When GSC top queries are **brand- or employer-skewed** (z. B. „… für Arbeitgeber“, Produktname) but der **Cluster-Head** und Slug ein **generisches kommerzielles Keyword** zielen (z. B. `zeiterfassung app`), darfst du die **Primary in `target-keywords.json` manuell auf den Cluster-Head setzen**, nachdem du die Begründung in **`KEYWORD_DECISION.md`** im Post-Ordner festhältst.
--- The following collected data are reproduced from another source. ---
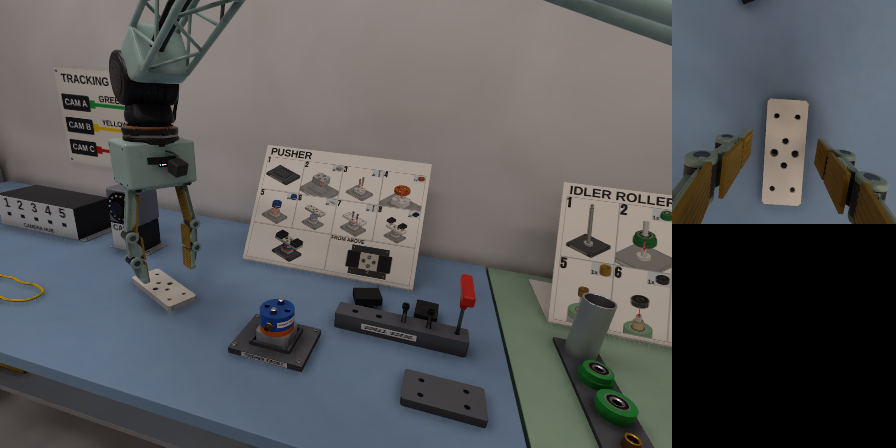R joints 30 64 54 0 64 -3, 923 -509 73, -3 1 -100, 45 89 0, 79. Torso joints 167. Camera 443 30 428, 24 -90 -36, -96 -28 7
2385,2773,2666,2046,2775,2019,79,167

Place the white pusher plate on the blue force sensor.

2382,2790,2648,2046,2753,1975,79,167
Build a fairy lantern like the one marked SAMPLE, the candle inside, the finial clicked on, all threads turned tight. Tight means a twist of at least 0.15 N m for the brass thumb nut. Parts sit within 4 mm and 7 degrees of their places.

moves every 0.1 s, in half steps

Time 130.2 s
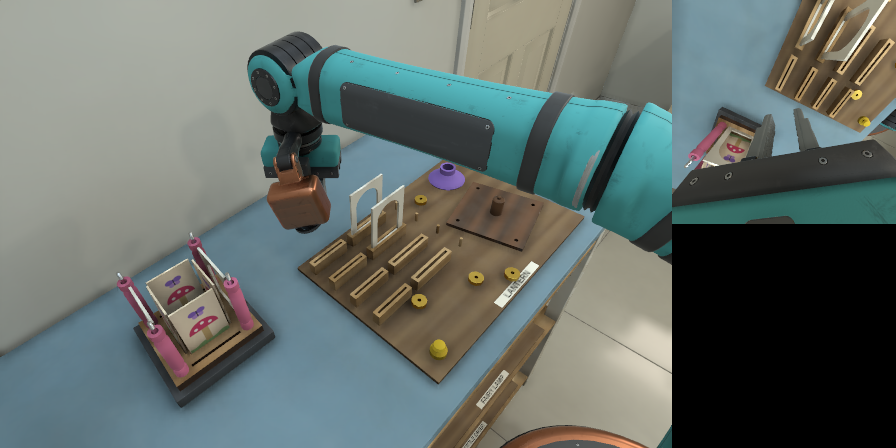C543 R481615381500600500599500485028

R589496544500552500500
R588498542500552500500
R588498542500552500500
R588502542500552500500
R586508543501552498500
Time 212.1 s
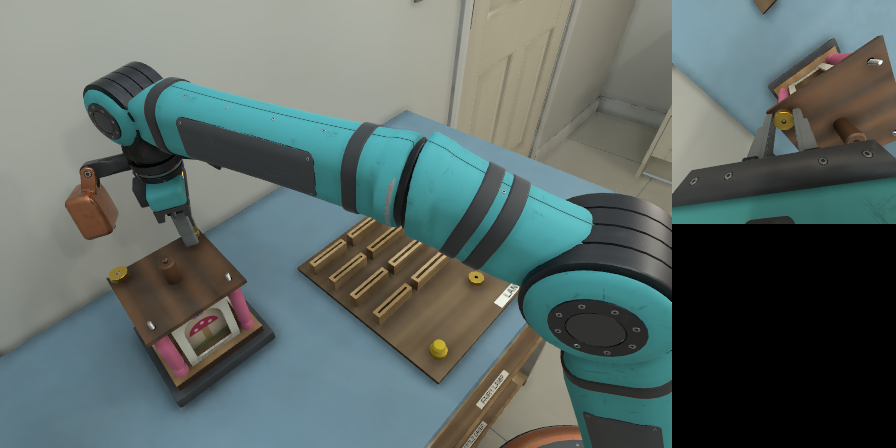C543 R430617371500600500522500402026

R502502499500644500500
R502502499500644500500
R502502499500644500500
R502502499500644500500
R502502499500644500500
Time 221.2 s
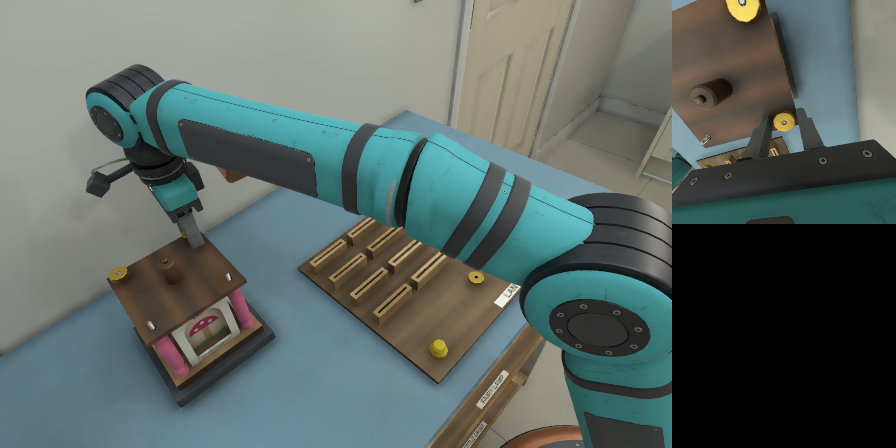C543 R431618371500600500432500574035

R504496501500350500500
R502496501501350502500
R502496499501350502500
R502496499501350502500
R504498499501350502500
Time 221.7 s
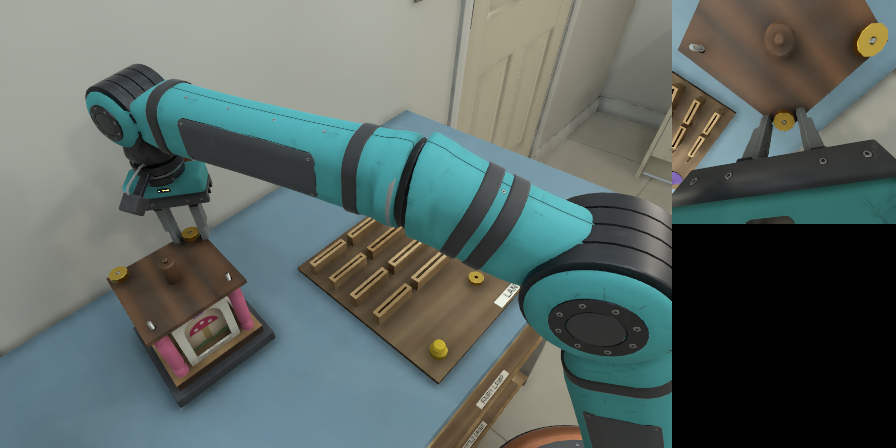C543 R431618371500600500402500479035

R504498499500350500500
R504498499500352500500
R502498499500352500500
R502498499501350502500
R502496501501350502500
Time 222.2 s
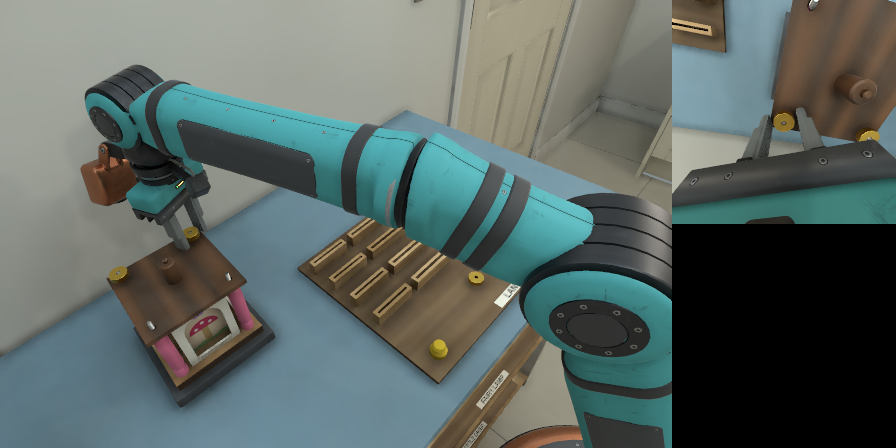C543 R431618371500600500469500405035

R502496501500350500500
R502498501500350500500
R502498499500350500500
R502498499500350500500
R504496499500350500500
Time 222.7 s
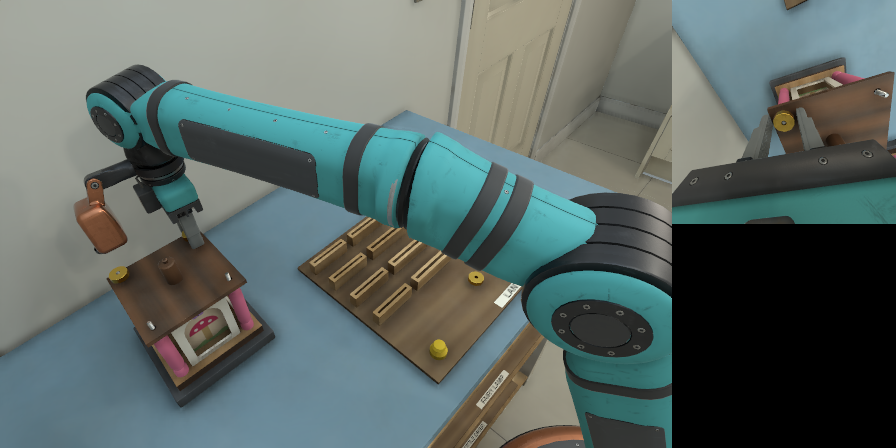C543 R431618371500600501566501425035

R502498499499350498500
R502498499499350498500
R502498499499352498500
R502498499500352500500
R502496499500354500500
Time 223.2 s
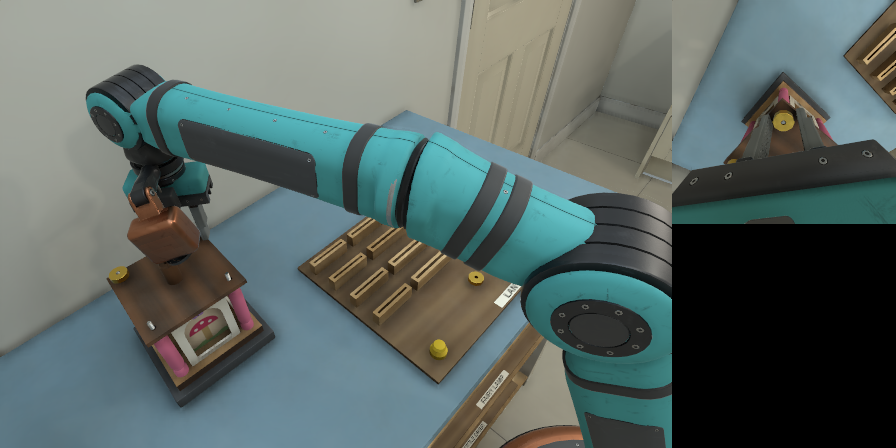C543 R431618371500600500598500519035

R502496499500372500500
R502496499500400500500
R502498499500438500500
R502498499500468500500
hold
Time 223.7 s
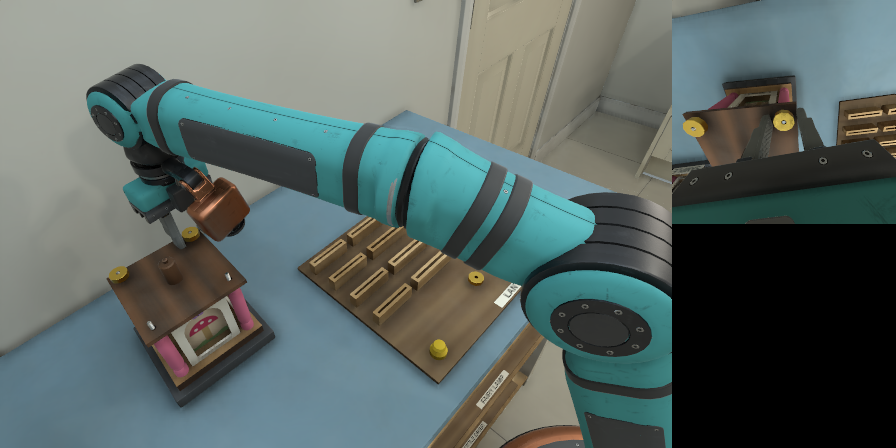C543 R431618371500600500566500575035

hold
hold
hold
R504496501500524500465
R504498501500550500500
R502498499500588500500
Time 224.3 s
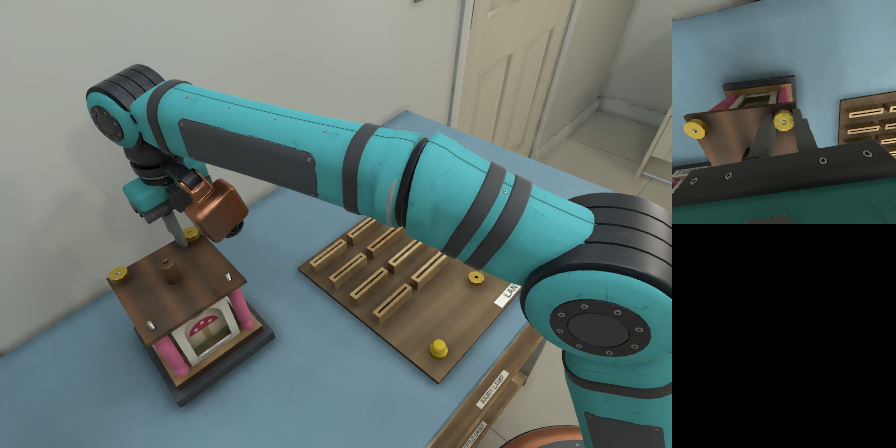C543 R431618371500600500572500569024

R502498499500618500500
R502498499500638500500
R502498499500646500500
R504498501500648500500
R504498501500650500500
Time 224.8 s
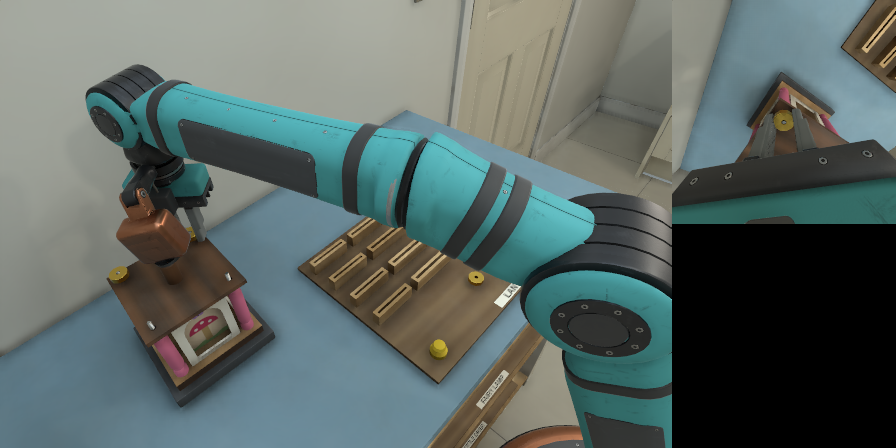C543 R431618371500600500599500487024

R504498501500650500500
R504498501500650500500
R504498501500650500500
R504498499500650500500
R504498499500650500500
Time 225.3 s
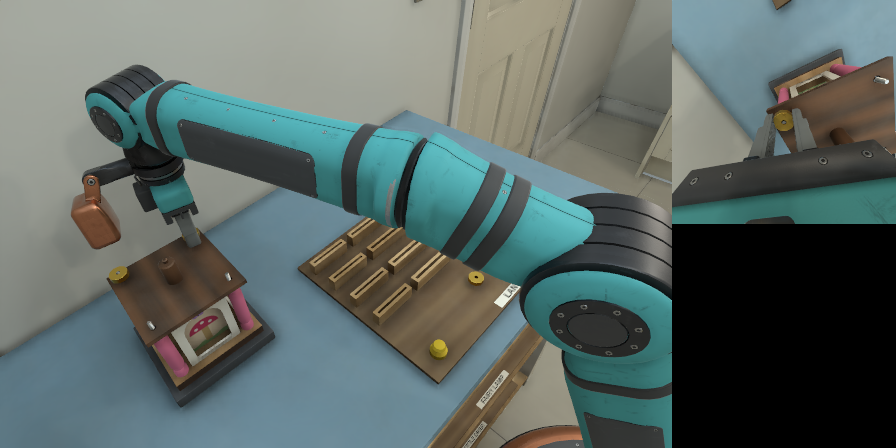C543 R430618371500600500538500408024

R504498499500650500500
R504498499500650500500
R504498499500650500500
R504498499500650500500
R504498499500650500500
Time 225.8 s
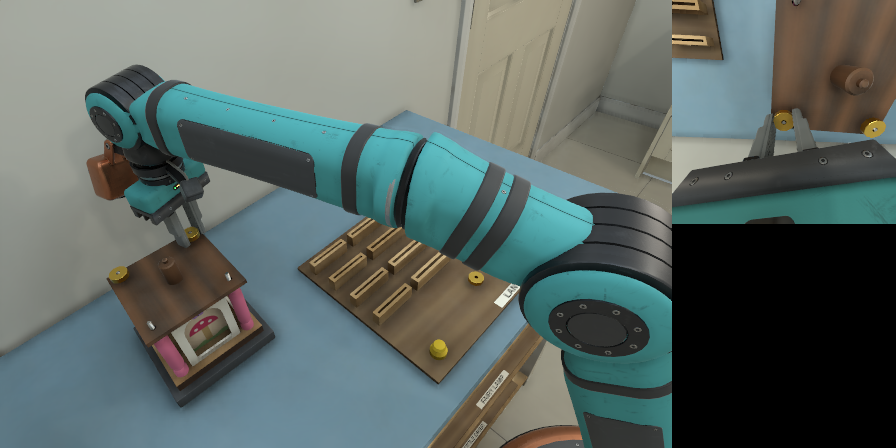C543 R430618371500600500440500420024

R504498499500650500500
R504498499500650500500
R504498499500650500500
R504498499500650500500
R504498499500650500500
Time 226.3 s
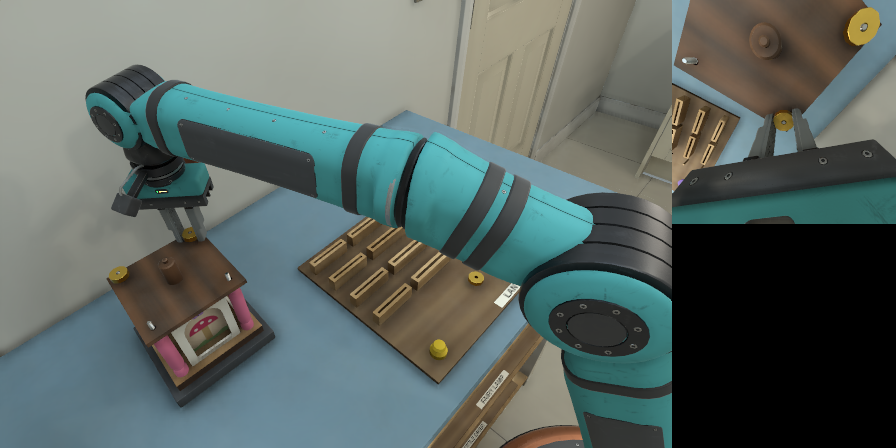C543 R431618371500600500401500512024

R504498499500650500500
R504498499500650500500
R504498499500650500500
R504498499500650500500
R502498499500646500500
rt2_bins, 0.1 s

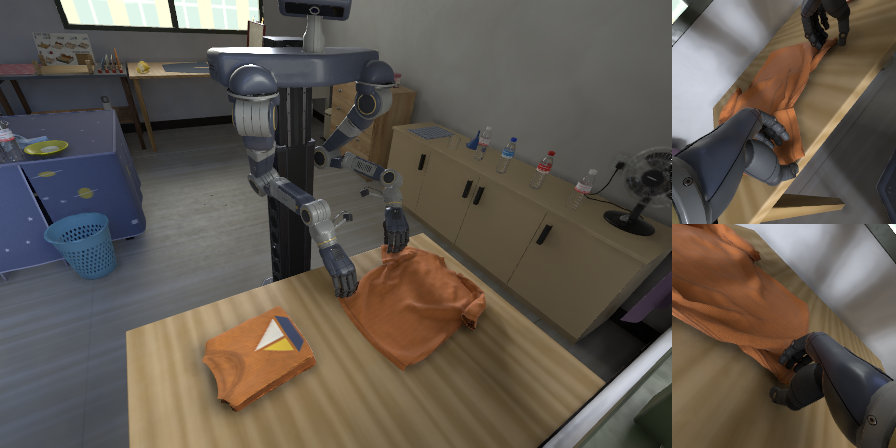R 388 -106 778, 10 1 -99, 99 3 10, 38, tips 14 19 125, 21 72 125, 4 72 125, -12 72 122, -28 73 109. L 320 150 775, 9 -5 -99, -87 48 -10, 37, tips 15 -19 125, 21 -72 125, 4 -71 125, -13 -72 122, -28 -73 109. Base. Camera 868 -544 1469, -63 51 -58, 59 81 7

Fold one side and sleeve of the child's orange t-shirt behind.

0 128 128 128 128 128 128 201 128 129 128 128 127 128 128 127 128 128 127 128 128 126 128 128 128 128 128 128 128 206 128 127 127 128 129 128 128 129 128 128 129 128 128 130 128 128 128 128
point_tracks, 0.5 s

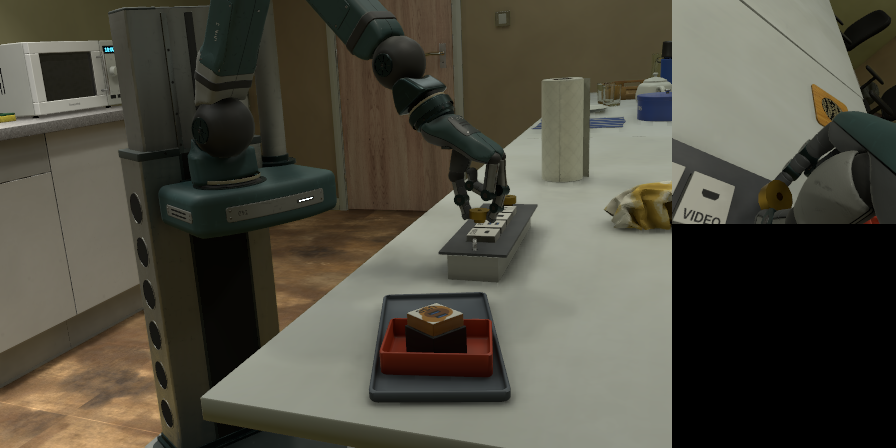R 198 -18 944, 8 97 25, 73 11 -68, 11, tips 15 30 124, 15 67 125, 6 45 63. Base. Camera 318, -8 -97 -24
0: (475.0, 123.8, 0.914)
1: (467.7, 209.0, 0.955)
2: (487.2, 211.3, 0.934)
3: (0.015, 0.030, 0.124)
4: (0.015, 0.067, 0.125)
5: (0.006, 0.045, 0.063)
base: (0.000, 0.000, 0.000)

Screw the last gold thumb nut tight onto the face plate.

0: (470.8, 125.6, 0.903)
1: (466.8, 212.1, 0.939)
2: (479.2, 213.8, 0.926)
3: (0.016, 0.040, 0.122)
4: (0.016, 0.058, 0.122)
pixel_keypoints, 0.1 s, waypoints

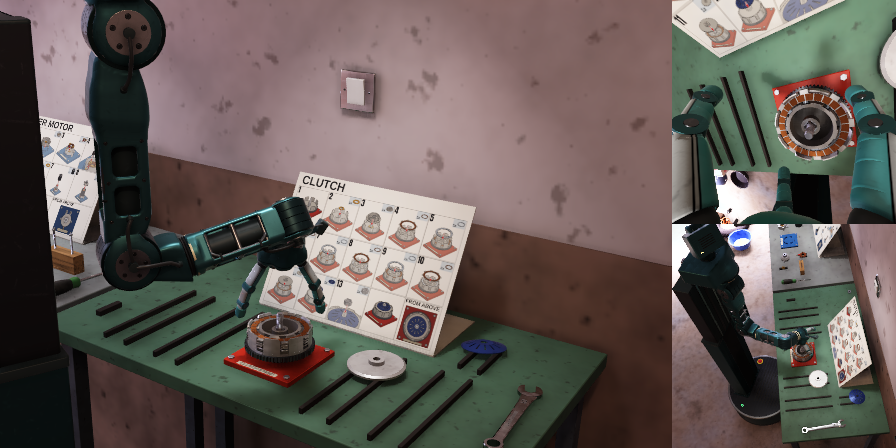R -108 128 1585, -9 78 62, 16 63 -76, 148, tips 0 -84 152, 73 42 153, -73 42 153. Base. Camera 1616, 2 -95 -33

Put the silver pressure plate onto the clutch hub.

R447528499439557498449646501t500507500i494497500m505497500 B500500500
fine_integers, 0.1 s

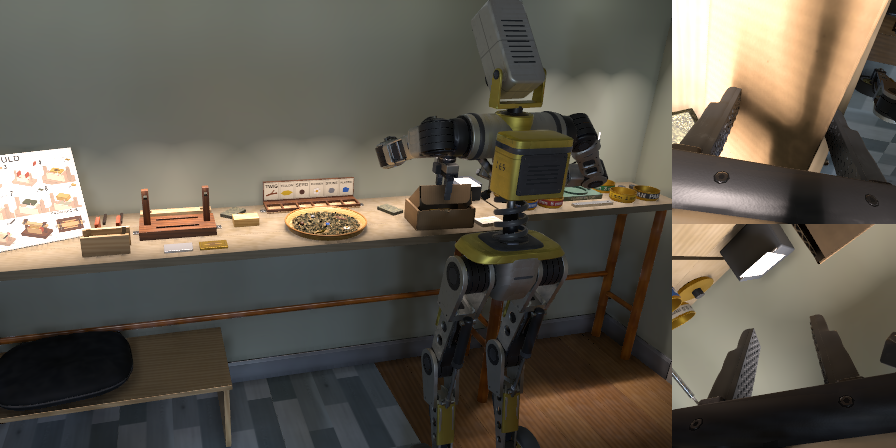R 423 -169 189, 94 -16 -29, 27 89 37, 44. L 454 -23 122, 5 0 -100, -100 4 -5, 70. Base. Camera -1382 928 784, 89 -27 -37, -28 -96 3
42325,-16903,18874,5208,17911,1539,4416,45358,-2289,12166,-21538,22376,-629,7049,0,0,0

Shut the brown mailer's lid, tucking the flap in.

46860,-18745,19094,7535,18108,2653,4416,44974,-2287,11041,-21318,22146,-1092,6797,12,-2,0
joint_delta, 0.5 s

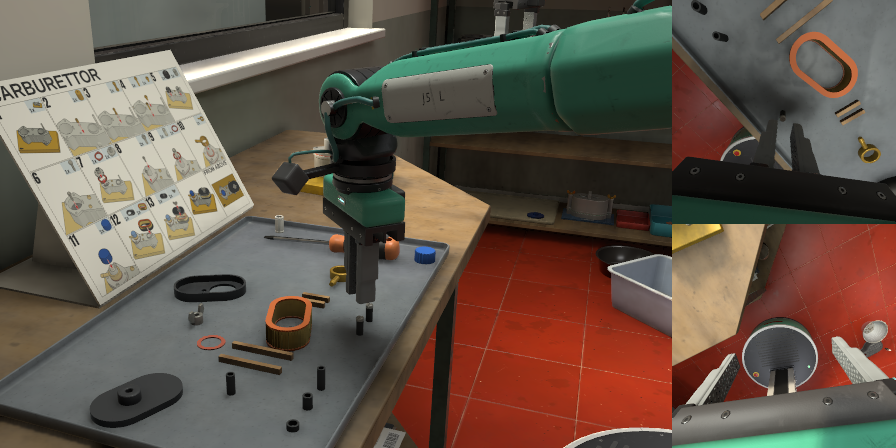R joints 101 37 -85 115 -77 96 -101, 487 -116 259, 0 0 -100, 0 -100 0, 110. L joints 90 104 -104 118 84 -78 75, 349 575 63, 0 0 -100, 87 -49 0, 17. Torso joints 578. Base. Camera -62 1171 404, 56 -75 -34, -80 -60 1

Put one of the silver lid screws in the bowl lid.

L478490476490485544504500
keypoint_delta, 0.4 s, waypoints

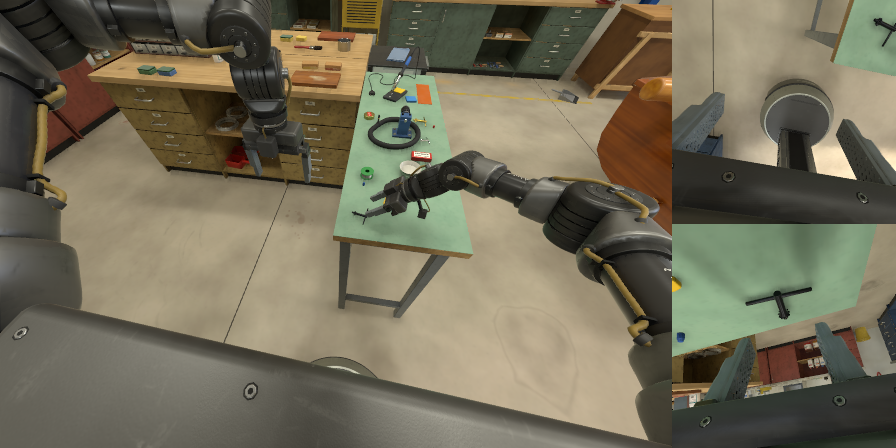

Die GSC-lastigen Strings bleiben **Secondaries** (FAQs, Absätze). **Danach** `collect-post-competitor-analysis.php` und `analyze-competitor-content-depth.php` erneut ausführen, damit Tiefe und Wettbewerbs-Gaps nicht gegen ein falsches Primary laufen.

## Secondary merge rules (human + optional script)

- Prefer terms that appear in **related_keywords** with non-trivial **traffic** and clear topical fit.
- Drop junk / off-brand strings; if you still want a term with weak data, add an **Exception** row in `KEYWORD_DECISION.md`.
- **Volume is not the only signal** — intent and relevance beat raw traffic.
- Keep total batch ≤ 7 for `collect-post-keywords-sistrix.php` alignment with [.cursor/rules/blog-data-collection.mdc](../../.cursor/rules/blog-data-collection.mdc) limits.

### Optional: propose secondaries (no API)

```bash
php v2/scripts/blog/propose-secondary-keywords.php --post=SLUG --category=CATEGORY
# Optional: merge into target-keywords.json (caps secondaries)
php v2/scripts/blog/propose-secondary-keywords.php --post=SLUG --category=CATEGORY --write
```

## Credit budget and cadence

- Respect **weekly/daily** SISTRIX caps in project config and [blog-data-collection.mdc](../../.cursor/rules/blog-data-collection.mdc).
- Avoid unbounded loops: use **one** ideas call per primary, then **propose-secondary-keywords.php** scoring; only run a second metrics pass on 1–2 high-priority secondaries if needed (`--keywords=` override on the collector).

## Fallbacks

- If SISTRIX fails partially: [SISTRIX_FAILURE_FALLBACKS.md](SISTRIX_FAILURE_FALLBACKS.md), Serper for PAA/SERP validation, manual `paa-questions-manual.json` when PAA is off-topic.

## Validators (pre-draft / pre-publish)

- `php v2/scripts/blog/validate-keyword-decision.php --post=SLUG --category=CATEGORY` — warns by default; `--strict` for stricter gates.
- Outline: `validate-content-outline-quality.php` may warn if **Evidence** lines are missing for H2 blocks (see script help).

## Improvement / refresh

When **GSC top queries shift**, competitors refresh major content, or **SISTRIX data ages** (see data-collection cadence), re-run:

1. `collect-post-performance-gsc.php` (and GA4 as needed)
2. `derive-target-keywords.php`
3. `run-post-improvement-pipeline.php`

Then update `KEYWORD_DECISION.md` and `CONTENT_OUTLINE.md` evidence as needed. See [CONTENT_OPTIMIZATION_WORKFLOW.md](CONTENT_OPTIMIZATION_WORKFLOW.md).